= George B. Mead =

American conductor and organist

George B. Mead was an American conductor, organist, and opera translator. He was organist and choirmaster of Trinity Church in Manhattan for 27 years. The New York Times stated that, "In the 1940's and 50's, Dr. Mead was one of the most celebrated choral conductors in New York City."

==Life and career==
Born in Manhattan, Mead graduated from Columbia University with a bachelor's degree (1923) and a master's degree (1925). He was assistant organist at Trinity Church in Manhattan from 1925 to 1936, before he served as organist at Central Congregational Church in Brooklyn from 1936 through 1941. In 1941 he returned to Trinity Church to serve as organist and choirmaster; a role he remained in until his retirement in 1968. During this time, he led the choir in their own weekly radio program.
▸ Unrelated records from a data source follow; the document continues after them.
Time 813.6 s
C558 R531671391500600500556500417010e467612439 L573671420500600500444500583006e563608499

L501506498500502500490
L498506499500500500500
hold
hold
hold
In collaboration with his wife, Phyllis Reid, Mead co-authored many English language translations of foreign language opera libretti; among them translations of Ariadne auf Naxos, Cavalleria Rusticana, Così fan tutte, Die Entführung aus dem Serail, Il turco in Italia, Martha, Rita, The Barber of Seville, The Gypsy Baron, and Pagliacci. Their English language libretti were used for performances by several institutions, including the Metropolitan Opera, the New York City Opera, the Juilliard School, the Mannes College of Music and the Little Orchestra Society. Nine of their translations were published in A Treasury of Grand Opera by Simon & Schuster in 1946 and again in 1965.